'They are killing the souls of our children' - Afghan artist describes life under the Taliban

The silhouette of a man in Kabul City at sunset.(Photo: Getty/iStock)

Sharifullah* is a traditional craftsman in Afghanistan. He is also a Christian who, out of necessity, keeps his faith a secret to all but a few.

He leads a small community of fellow Christians, many of whom he has trained to work side-by-side with him in his workshop.

They have spent many years turning sketches and ancient designs into beautiful artwork – a way they believed they could covertly share their faith.

"So often we would find birds to represent the Holy Spirit and freedom, sheep to represent us, and roses to represent Jesus," Sharifullah says. "Sometimes, there are even crosses hidden and woven into our designs."

Throughout the last two decades, the spectre of the Taliban's return has always hung over them. Despite the dangers, they have continued their secret ministry.

When the Taliban took charge of the country in August, Sharifullah's work came to a standstill.
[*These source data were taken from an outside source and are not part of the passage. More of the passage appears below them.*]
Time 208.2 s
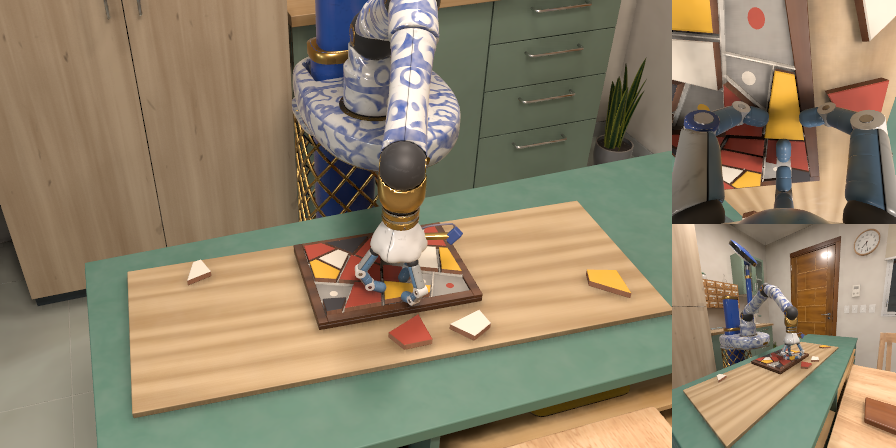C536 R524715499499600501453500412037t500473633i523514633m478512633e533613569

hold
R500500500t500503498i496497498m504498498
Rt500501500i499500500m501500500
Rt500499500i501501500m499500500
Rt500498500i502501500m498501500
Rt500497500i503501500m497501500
"Six months ago, the Taliban marched in," he recalls. "Within weeks, many artisan shops in the capital were warned about the designs being used in the crafts on display.
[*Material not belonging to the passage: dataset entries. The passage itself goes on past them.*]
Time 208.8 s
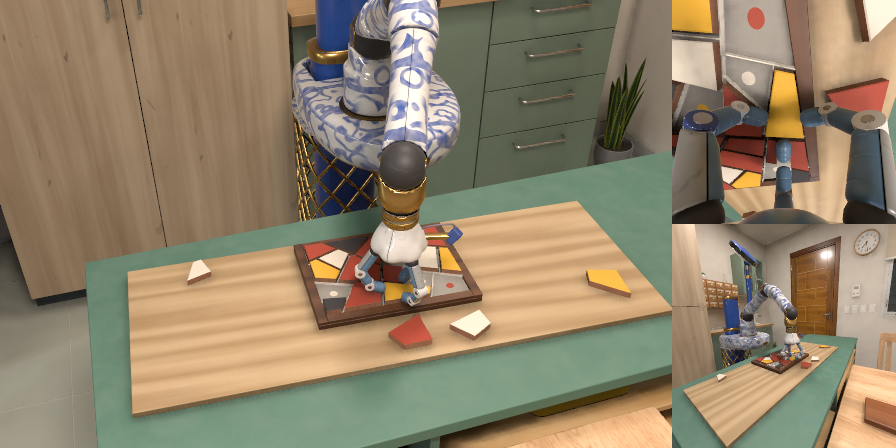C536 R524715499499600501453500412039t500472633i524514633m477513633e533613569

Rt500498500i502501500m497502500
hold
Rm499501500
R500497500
"The Taliban want their ideology reflected everywhere. All signs of colour, life and hope have been erased - painted over and replaced with Taliban slogans.

"We saw men climb ladders and paint anything that was beautiful and hopeful," he sighs. Everything beautiful is considered 'murtid' (apostate) and filthy - a 'friend of the West' and of the unbeliever or 'Kafir'.
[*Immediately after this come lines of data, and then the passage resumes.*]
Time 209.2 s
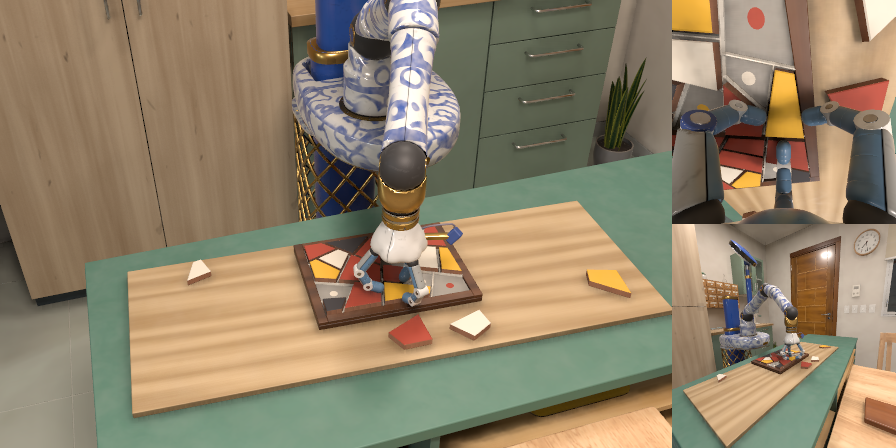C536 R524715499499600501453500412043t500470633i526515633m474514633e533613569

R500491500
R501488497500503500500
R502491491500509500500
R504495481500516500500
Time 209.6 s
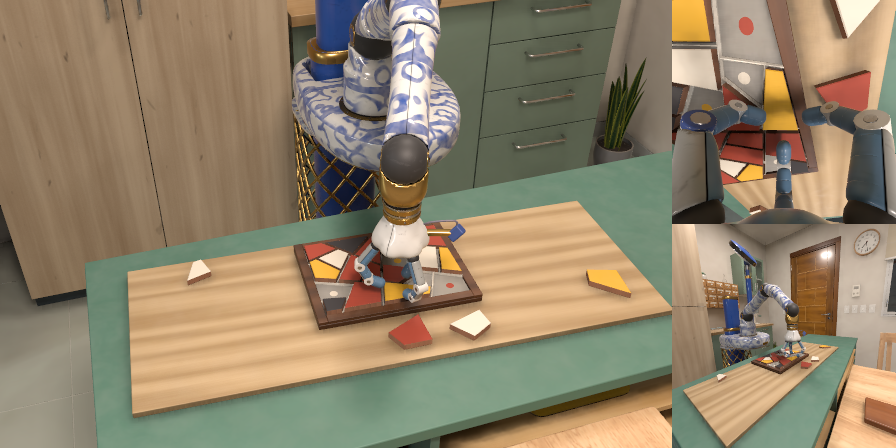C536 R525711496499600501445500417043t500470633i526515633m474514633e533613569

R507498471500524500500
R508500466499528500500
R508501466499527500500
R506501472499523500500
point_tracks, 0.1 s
"The Taliban are killing our souls and spirits. They don't have to shoot us for this to be painful and hard. They are killing the souls of our children by taking all that is beautiful away from them."

Sharifullah's business is temporarily closed, but even as the Taliban wipe out memories of beauty, Sharifullah and his co-workers are committed to continuing their work in some way.

"They may try to stop us, but I have this hope, since we have trained so many people to create beautiful things. I doubt we can stop the movement of beauty and hope that has begun. We have given the most vulnerable people skills that allow them to use their imaginations and create," the artist says.

Following the Taliban takeover, Afghanistan became number 1 on Open Doors 2022 World Watch List, a ranking of 50 countries where it is most dangerous to be a Christian.

Almost all Afghan Christians are converts from Islam and are not able to practise their faith openly. With the Taliban takeover, the pressure on Christian converts has grown exponentially, so many of them have gone into hiding in remote rural areas or fled the country.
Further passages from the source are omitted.